First about VARBINARY. I compared VARBINARY to using LATIN1 encoding for “normal” join with short columns containing integers as a strings and LATIN1 was even a bit faster for unknown reason. Latin1 averaged 3.51 seconds while VARBINARY 3.56 seconds. The difference is so close I’d call it almost the same but still it is not faster.
Now BIGINT was complete surprise for me and someone in MySQL may want to profile it in more details. Changing column types from INT to BIGINT slowed down join speed for MyISAM tables from 1.7 seconds to 3.8 seconds, which is slower than Innodb with chars. Note the tests are done on x86_64 platform so 64bit should not cause so much slow down.
Innodb also is a bit slower with BIGINT at 3.2 seconds compared to 2.9 seconds with INT columns while this is more understandable as row size is increased significantly in this test case with short rows.
Now for SHA1 based joins I also tested few storage options. First one is LATIN1 which improved join speed from 6.1 to 4.4 seconds for Innodb tables. Using VARBINARY instead gave about same performance.
Yet another trick I tried is using “compressed” sha1 storage is by running unhex() on the sha1 data. This is done with VARBINARY type of course. This improves performance from 4.4 sec to 3.9 sec for Innodb tables which is quite decent gain.
The last test I’ve done is changing varchar(10) to varchar(255) in my “short” varchar join tests for Innodb table with utf8 encoding. This caused some degradation slowing down join speed from 4.5 seconds to about 4.7 seconds
Did you try using char instead of varchar? Most guid used in the db are always of fixed length.
“Changing column types from INT to BIGINT slowed down join speed for MyISAM tables from 1.7 seconds to 3.8 seconds”
How much data? Could it have been just reading them off disk since bigints are twice as large?
I’m going to have to play with this since we use latin1 SHA1 varchars for PKs.
Kevin,
This is CPU bound completely in memory workload. The table had some 250.000 rows as you can see in explain taking 20MB or so.
I tried running VARCHAR vs CHAR for sha1 ids
The join took 3.90 seconds for CHAR(40) and 4.05 seconds for VARCHAR(40) using latin1 encoding Innodb tables. So there is indeed benefits from using CHAR type for this type of column while it is not significant.
Hi Peter may be your computer has low memory.
This comment is base in My SQL documenration try again to retreive the data..
Before MySQL 5.0.3, a CHAR or VARCHAR column with a length specification greater than 255 is converted to the smallest TEXT type that can hold values of the given length. For example, VARCHAR(500) is converted to TEXT, and VARCHAR(200000) is converted to MEDIUMTEXT. Similar conversions occur for BINARY and VARBINARY, except that they are converted to a BLOB type
Pajz,
I’m not sure what is the point of this documentation quote.
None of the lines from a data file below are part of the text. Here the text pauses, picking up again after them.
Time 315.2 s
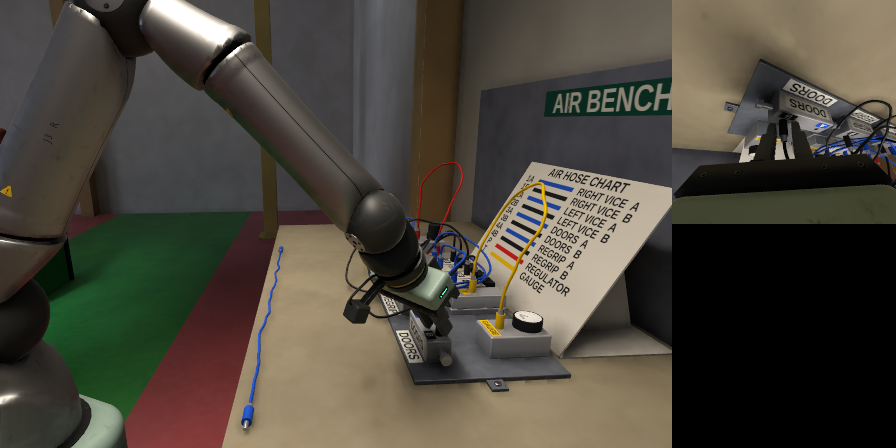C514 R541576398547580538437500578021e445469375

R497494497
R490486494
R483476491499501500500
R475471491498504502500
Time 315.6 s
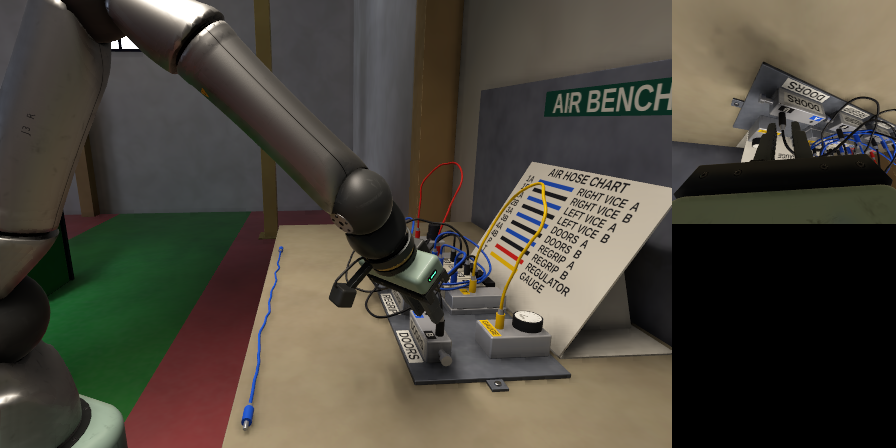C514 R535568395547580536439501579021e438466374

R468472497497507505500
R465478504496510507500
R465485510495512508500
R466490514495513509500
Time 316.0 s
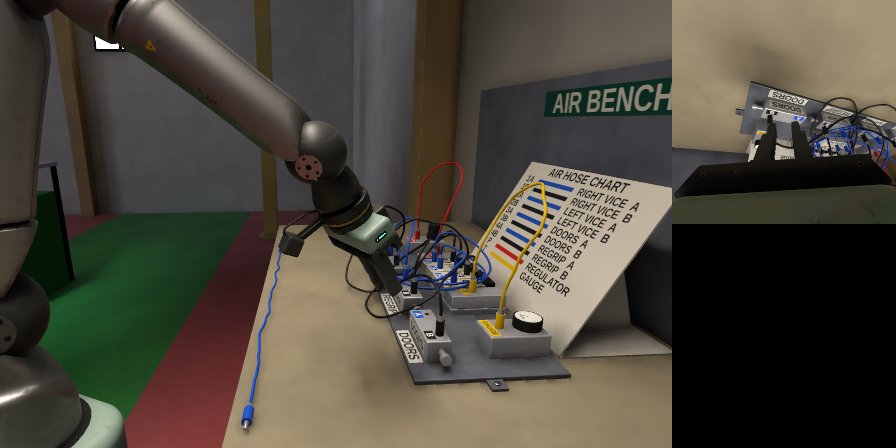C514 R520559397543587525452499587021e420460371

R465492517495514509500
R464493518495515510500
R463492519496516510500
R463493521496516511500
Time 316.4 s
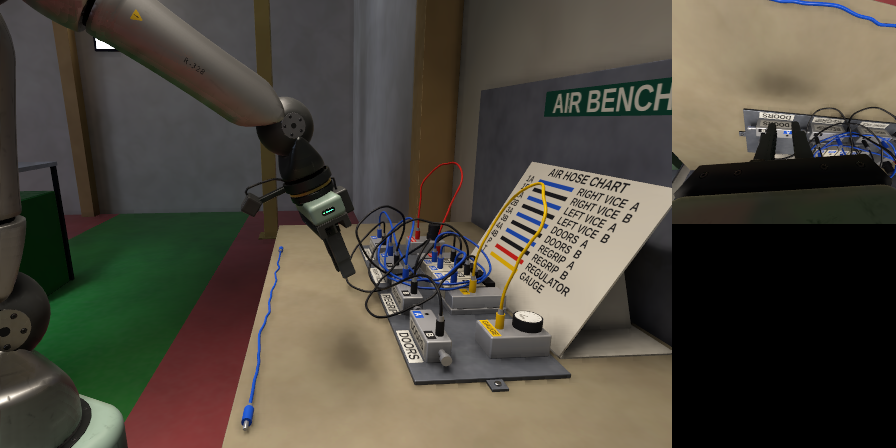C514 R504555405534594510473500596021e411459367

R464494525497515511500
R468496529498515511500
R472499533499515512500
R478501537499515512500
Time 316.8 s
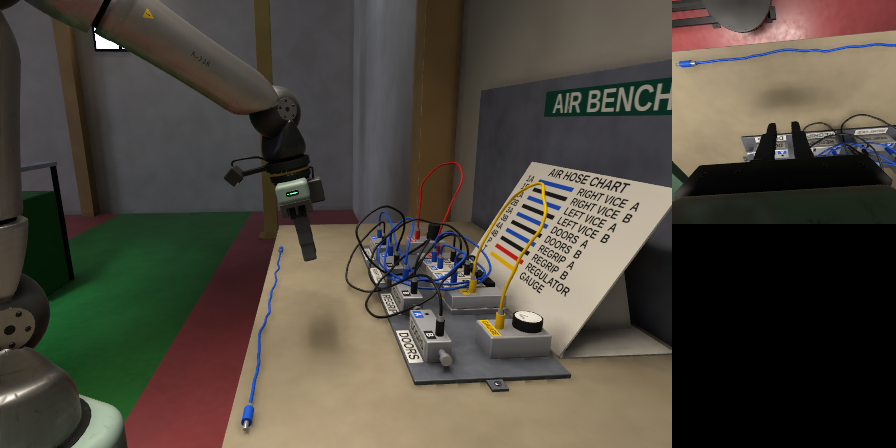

But regarding memory – there is enough memory to fit all database in all cases so disk IO is not an issue here.
Is VARBINARY same as VARCHAR/binary?
any Mysql Podcast other than She BA Podcast that are good?
sorry this is off topic I know….
Cheers Rob
how to convert MYSQL ENUM (char type) into ENUM (int type)
I believe this is true from across the database environments; be it MS-SQL or MySQL or ORACLE or DB2 or any other.
I know it’s been a while since this was posted, but I don’t believe the comparison was done fairly. An int(10) is only 4 bytes long, whereas char(10) is truly 10 bytes. Just from the size difference alone I would except char(10) to be slower because at the very least you’re comparing 2.5 times as many bytes–just like switching from int to bigint slowed things down because bigint is 8 bytes.
I wonder how a char(4) would compare to an int, since at least then you’re comparing the same number of bytes.
Michael,
The comparison was done for specific case – people use CHAR (by mistake) to store numeric data. Because 32bit int goes up to 4 billion it requires 10 digits to store hence CHAR(10). I would welcome you to try your own benchmarks with short char size and share results so we can see how much of the difference is due to type and how much due to length.